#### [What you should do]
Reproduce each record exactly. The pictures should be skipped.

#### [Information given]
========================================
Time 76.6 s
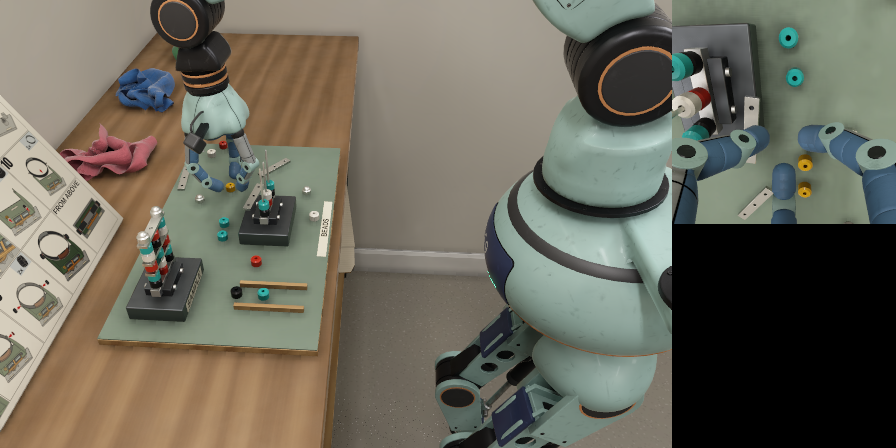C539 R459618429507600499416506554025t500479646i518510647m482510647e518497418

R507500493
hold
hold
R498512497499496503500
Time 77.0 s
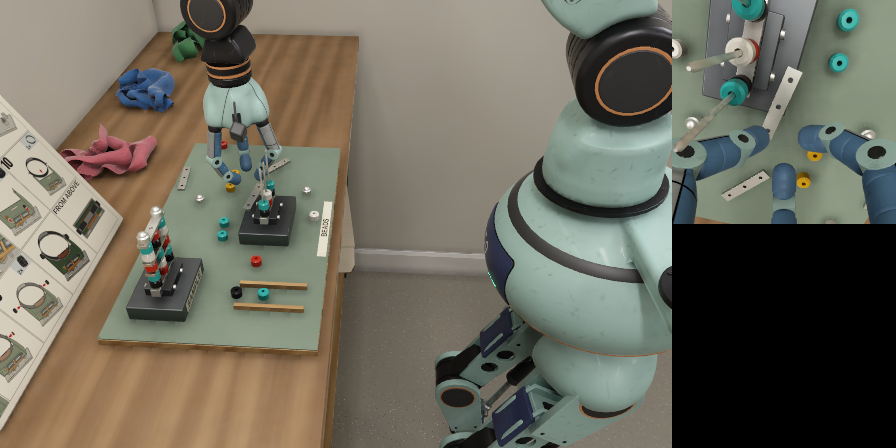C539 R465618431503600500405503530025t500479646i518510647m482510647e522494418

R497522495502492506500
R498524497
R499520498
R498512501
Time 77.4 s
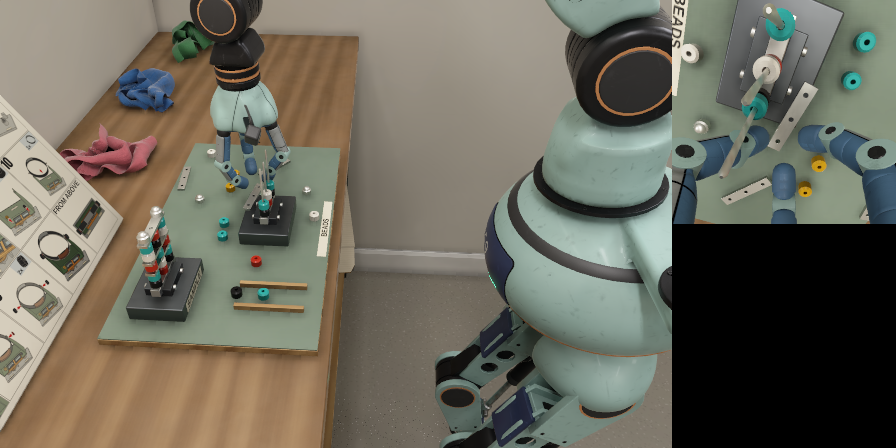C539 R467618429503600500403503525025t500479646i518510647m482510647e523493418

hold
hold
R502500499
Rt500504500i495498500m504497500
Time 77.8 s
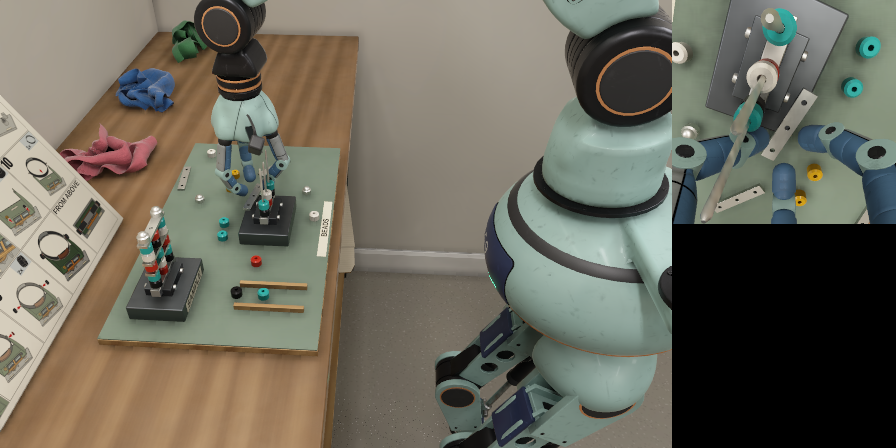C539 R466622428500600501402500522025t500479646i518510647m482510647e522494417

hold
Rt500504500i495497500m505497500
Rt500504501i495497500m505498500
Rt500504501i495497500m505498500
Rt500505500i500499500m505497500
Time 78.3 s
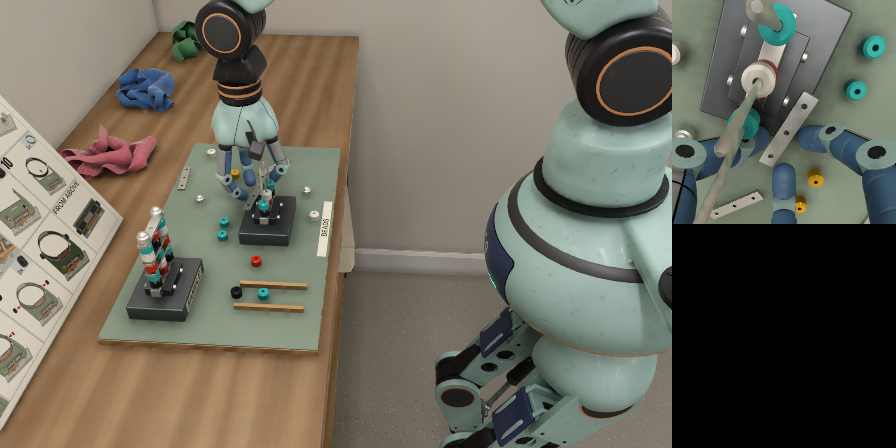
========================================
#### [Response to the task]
Time 76.6 s
C539 R459618429507600499416506554025t500479646i518510647m482510647e518497418

R507500493
hold
hold
R498512497499496503500
Time 77.0 s
C539 R465618431503600500405503530025t500479646i518510647m482510647e522494418

R497522495502492506500
R498524497
R499520498
R498512501
Time 77.4 s
C539 R467618429503600500403503525025t500479646i518510647m482510647e523493418

hold
hold
R502500499
Rt500504500i495498500m504497500
Time 77.8 s
C539 R466622428500600501402500522025t500479646i518510647m482510647e522494417

hold
Rt500504500i495497500m505497500
Rt500504501i495497500m505498500
Rt500504501i495497500m505498500
Rt500505500i500499500m505497500
Time 78.3 s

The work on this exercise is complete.